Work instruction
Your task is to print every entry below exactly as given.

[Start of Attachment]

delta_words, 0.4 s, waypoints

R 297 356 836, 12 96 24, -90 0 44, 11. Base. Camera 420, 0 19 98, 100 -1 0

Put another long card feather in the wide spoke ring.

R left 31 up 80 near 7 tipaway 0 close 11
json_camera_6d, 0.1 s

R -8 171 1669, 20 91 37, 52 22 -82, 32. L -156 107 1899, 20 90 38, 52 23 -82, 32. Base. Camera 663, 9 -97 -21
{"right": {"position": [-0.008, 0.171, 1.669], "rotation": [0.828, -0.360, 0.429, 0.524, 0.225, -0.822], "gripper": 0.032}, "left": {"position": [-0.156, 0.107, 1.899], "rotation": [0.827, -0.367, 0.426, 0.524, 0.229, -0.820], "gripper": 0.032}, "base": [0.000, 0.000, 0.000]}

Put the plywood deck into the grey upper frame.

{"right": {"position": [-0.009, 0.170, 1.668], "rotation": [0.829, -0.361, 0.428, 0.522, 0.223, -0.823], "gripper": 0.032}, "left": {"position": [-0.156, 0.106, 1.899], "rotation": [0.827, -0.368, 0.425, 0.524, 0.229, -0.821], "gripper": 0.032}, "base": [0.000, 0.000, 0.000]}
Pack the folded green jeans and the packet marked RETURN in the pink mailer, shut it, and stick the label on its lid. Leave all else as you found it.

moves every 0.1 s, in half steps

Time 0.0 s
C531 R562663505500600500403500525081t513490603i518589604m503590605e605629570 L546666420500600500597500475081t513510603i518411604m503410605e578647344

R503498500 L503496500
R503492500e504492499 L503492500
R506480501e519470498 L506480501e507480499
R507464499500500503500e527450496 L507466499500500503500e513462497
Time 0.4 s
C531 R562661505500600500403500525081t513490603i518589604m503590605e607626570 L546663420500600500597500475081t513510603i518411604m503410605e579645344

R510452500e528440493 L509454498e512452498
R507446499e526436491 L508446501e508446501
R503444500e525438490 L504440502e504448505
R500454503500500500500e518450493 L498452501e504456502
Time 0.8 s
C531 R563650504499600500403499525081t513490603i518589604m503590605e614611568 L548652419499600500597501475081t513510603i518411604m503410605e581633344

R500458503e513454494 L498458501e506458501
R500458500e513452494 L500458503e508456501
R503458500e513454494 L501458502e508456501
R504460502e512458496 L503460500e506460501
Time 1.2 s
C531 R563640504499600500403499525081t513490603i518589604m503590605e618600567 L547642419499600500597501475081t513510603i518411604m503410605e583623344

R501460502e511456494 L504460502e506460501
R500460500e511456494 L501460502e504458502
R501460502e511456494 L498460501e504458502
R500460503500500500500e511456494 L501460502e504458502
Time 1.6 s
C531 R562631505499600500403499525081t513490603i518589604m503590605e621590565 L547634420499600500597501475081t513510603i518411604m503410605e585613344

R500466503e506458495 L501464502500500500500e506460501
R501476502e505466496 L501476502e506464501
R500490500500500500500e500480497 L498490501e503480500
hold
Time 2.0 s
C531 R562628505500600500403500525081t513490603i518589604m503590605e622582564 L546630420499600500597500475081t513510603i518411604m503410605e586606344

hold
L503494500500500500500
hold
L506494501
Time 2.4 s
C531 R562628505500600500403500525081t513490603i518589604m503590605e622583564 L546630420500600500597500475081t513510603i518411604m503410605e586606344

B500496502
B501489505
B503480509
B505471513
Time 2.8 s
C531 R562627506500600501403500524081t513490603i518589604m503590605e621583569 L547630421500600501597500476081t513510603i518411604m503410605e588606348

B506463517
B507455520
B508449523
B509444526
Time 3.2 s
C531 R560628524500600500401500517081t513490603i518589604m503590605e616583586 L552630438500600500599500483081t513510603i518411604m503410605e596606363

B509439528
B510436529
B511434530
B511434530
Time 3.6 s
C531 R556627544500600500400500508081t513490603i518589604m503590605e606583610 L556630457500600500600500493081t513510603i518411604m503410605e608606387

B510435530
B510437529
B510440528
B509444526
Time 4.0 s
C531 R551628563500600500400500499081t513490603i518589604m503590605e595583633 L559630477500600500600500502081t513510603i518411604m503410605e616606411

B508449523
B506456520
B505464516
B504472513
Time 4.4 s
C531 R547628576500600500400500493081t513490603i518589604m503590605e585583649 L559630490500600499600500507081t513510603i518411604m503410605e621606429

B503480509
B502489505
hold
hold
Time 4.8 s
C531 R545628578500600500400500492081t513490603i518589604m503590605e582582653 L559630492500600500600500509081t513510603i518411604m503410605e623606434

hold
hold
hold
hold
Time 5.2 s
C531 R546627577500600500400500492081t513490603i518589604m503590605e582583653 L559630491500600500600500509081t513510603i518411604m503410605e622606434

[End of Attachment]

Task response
delta_words, 0.4 s, waypoints

R 297 356 836, 12 96 24, -90 0 44, 11. Base. Camera 420, 0 19 98, 100 -1 0

Put another long card feather in the wide spoke ring.

R left 31 up 80 near 7 tipaway 0 close 11
json_camera_6d, 0.1 s

R -8 171 1669, 20 91 37, 52 22 -82, 32. L -156 107 1899, 20 90 38, 52 23 -82, 32. Base. Camera 663, 9 -97 -21
{"right": {"position": [-0.008, 0.171, 1.669], "rotation": [0.828, -0.360, 0.429, 0.524, 0.225, -0.822], "gripper": 0.032}, "left": {"position": [-0.156, 0.107, 1.899], "rotation": [0.827, -0.367, 0.426, 0.524, 0.229, -0.820], "gripper": 0.032}, "base": [0.000, 0.000, 0.000]}

Put the plywood deck into the grey upper frame.

{"right": {"position": [-0.009, 0.170, 1.668], "rotation": [0.829, -0.361, 0.428, 0.522, 0.223, -0.823], "gripper": 0.032}, "left": {"position": [-0.156, 0.106, 1.899], "rotation": [0.827, -0.368, 0.425, 0.524, 0.229, -0.821], "gripper": 0.032}, "base": [0.000, 0.000, 0.000]}
Pack the folded green jeans and the packet marked RETURN in the pink mailer, shut it, and stick the label on its lid. Leave all else as you found it.

moves every 0.1 s, in half steps

Time 0.0 s
C531 R562663505500600500403500525081t513490603i518589604m503590605e605629570 L546666420500600500597500475081t513510603i518411604m503410605e578647344

R503498500 L503496500
R503492500e504492499 L503492500
R506480501e519470498 L506480501e507480499
R507464499500500503500e527450496 L507466499500500503500e513462497
Time 0.4 s
C531 R562661505500600500403500525081t513490603i518589604m503590605e607626570 L546663420500600500597500475081t513510603i518411604m503410605e579645344

R510452500e528440493 L509454498e512452498
R507446499e526436491 L508446501e508446501
R503444500e525438490 L504440502e504448505
R500454503500500500500e518450493 L498452501e504456502
Time 0.8 s
C531 R563650504499600500403499525081t513490603i518589604m503590605e614611568 L548652419499600500597501475081t513510603i518411604m503410605e581633344

R500458503e513454494 L498458501e506458501
R500458500e513452494 L500458503e508456501
R503458500e513454494 L501458502e508456501
R504460502e512458496 L503460500e506460501
Time 1.2 s
C531 R563640504499600500403499525081t513490603i518589604m503590605e618600567 L547642419499600500597501475081t513510603i518411604m503410605e583623344

R501460502e511456494 L504460502e506460501
R500460500e511456494 L501460502e504458502
R501460502e511456494 L498460501e504458502
R500460503500500500500e511456494 L501460502e504458502
Time 1.6 s
C531 R562631505499600500403499525081t513490603i518589604m503590605e621590565 L547634420499600500597501475081t513510603i518411604m503410605e585613344

R500466503e506458495 L501464502500500500500e506460501
R501476502e505466496 L501476502e506464501
R500490500500500500500e500480497 L498490501e503480500
hold
Time 2.0 s
C531 R562628505500600500403500525081t513490603i518589604m503590605e622582564 L546630420499600500597500475081t513510603i518411604m503410605e586606344

hold
L503494500500500500500
hold
L506494501
Time 2.4 s
C531 R562628505500600500403500525081t513490603i518589604m503590605e622583564 L546630420500600500597500475081t513510603i518411604m503410605e586606344

B500496502
B501489505
B503480509
B505471513
Time 2.8 s
C531 R562627506500600501403500524081t513490603i518589604m503590605e621583569 L547630421500600501597500476081t513510603i518411604m503410605e588606348

B506463517
B507455520
B508449523
B509444526
Time 3.2 s
C531 R560628524500600500401500517081t513490603i518589604m503590605e616583586 L552630438500600500599500483081t513510603i518411604m503410605e596606363

B509439528
B510436529
B511434530
B511434530
Time 3.6 s
C531 R556627544500600500400500508081t513490603i518589604m503590605e606583610 L556630457500600500600500493081t513510603i518411604m503410605e608606387

B510435530
B510437529
B510440528
B509444526
Time 4.0 s
C531 R551628563500600500400500499081t513490603i518589604m503590605e595583633 L559630477500600500600500502081t513510603i518411604m503410605e616606411

B508449523
B506456520
B505464516
B504472513
Time 4.4 s
C531 R547628576500600500400500493081t513490603i518589604m503590605e585583649 L559630490500600499600500507081t513510603i518411604m503410605e621606429

B503480509
B502489505
hold
hold
Time 4.8 s
C531 R545628578500600500400500492081t513490603i518589604m503590605e582582653 L559630492500600500600500509081t513510603i518411604m503410605e623606434

hold
hold
hold
hold
Time 5.2 s
C531 R546627577500600500400500492081t513490603i518589604m503590605e582583653 L559630491500600500600500509081t513510603i518411604m503410605e622606434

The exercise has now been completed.